In May 2008, in the heady days following NERC’s reincarnation as an enforcement agency, its then-sitting general counsel David Cook announced approval by the board of trustees of a multi-part definition of the term “adequate level of reliability,” which included in its sixth and last element an oblique reference to load loss:
“The System has the ability to supply the aggregate electric power and energy requirements of the electricity consumers at all times, taking into account scheduled and reasonably expected unscheduled outages of system components.”
Yet E.ON U.S. maintains that this interpretation violates Congressional intent, as manifested in Federal Power Act sec. 215(a)(3), which expressly excludes from the definition of “reliability” any associated requirement “to expand transmission or generation capacity.” And, as E.ON also points out, FPA sec. 215(i)(2) expressly bars either NERC or FERC from enforcing standards for system and service adequacy, but instead assigns all responsibility for adequacy and reliability of electric service to the states (see, Comments by E.ON U.S LLC, FERC Dkt. AD10-14, filed July 26, 2010).
Thus, FERC’s Turlock ruling puts NERC on the hot seat, forcing it to make judgments it was never intended to make—judgments that might be better left to a market.
Some have suggested a CEO-led forum that would function outside of regulatory supervision and settle on a what some call the “cost curve”—that is, decide how much reliability the nation really needs, and can really afford.
NERC’s Board Chairman John Q. Anderson seemed to favor that idea and explained at the summit how it might work:
“The objective would be to have very specific issues that we all understand need to get out on the table. Some of them are going to be the elephant-in- the-room type of issue that gets danced around when there’s legal proceedings.”
Many point to the Institute of Nuclear Power Operations (INPO) as an exemplar, which facilitates collaboration and disseminates lessons learned in a collegial atmosphere. In fact, the North American Transmission Forum seems to be recasting its activities in that direction, following its signing last summer of a memorandum of understanding with NERC.
Commissioner Spitzer attempted at the July summit to throw out a rough cost-benefit rule on what outages might be acceptable:
“Is load-shedding an acceptable operational procedure following a single contingency in a rural fringe area of the system, where the rest of the interconnection is not affected and customers have chosen not to build reinforcements?”
Stephen Wright, CEO of Bonneville Power, put the problem this way:
“There is a point out there at which you move from an outage to a cascading outage, and you say, `boy, that cost is just too high.’ The difficulty that we have right now is we just haven’t had that conversation, and the legislation doesn’t speak to that. It doesn’t tell you where is that point. We need to have that conversation and decide where we want to be, and candidly, there will not be a single voice from the customer community on this.”

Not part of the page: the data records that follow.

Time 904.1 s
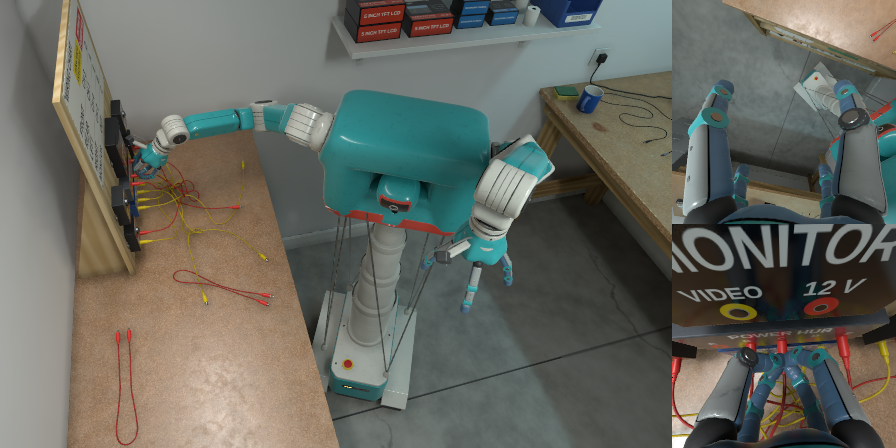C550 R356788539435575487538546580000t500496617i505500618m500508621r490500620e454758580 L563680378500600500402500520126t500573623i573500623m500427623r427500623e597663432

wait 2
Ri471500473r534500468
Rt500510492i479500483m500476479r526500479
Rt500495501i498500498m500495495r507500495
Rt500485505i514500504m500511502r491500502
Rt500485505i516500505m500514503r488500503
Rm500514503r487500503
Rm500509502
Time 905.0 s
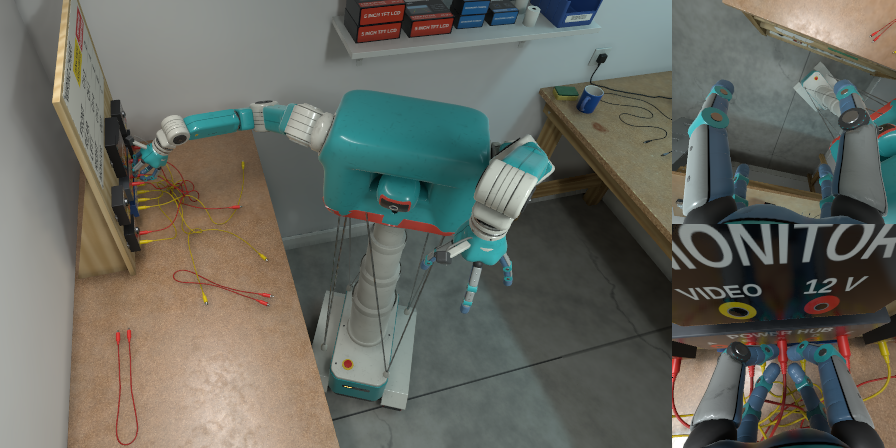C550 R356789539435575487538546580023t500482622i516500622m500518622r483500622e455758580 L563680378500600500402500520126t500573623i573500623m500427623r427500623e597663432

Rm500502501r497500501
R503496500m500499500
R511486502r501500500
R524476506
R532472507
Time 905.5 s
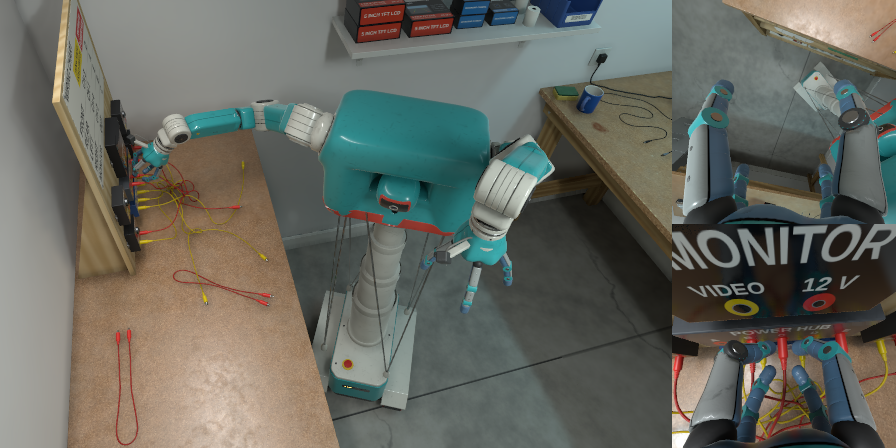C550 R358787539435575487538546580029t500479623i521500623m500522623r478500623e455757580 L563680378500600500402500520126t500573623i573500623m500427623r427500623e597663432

And by “single voice,” Wright meant that customers—especially industrial customers—want different levels of reliability. ELCON’s John A. Anderson echoed that point at the July summit:
“My membership ranges from electric arc furnace steel companies that would just absolutely love to be able to have demand response … to Intel, on the other end, that has an entire room in the back full of batteries … and that’s when they have two high-voltage feeds coming in from two different transmission lines.”
This difference in customer preference turns reliability into a financial issue—a matter of profit and loss, as Anderson had explained a few minutes earlier:
“Manufacturing processes are becoming much more technical and much more computer-driven and even when there’s a hiccup where the lights don’t seem to blink, it can cause major problems within a manufacturing facility.
“But at the same time, they’re in a world-wide competition that’s really very vicious. Cost, even a mill here and a mill there, it really is a big deal.”